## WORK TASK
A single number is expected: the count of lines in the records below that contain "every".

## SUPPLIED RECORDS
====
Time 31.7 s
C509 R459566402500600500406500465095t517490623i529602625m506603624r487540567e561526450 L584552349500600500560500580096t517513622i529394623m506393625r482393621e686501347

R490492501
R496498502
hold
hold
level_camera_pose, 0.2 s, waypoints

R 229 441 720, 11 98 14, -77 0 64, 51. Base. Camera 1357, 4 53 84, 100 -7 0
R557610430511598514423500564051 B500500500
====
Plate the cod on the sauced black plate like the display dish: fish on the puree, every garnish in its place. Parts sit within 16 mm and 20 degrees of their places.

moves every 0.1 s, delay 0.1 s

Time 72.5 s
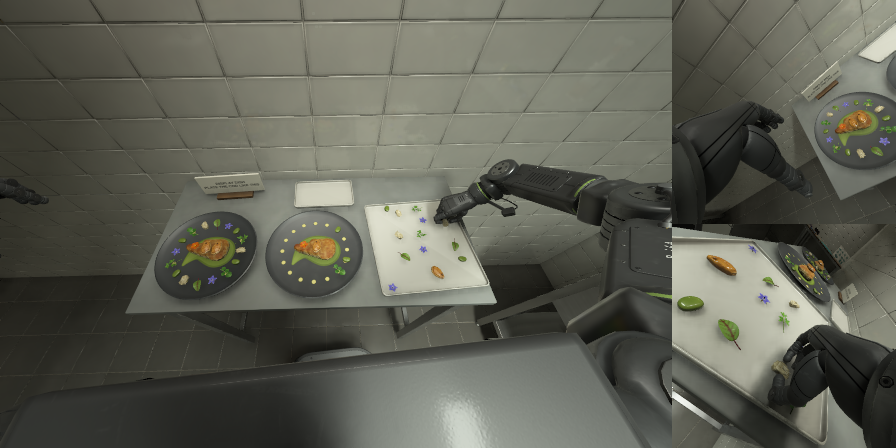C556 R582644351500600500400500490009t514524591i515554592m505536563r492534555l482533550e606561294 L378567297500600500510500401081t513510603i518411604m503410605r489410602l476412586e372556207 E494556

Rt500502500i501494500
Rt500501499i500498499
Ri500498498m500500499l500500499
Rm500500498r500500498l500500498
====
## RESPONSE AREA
2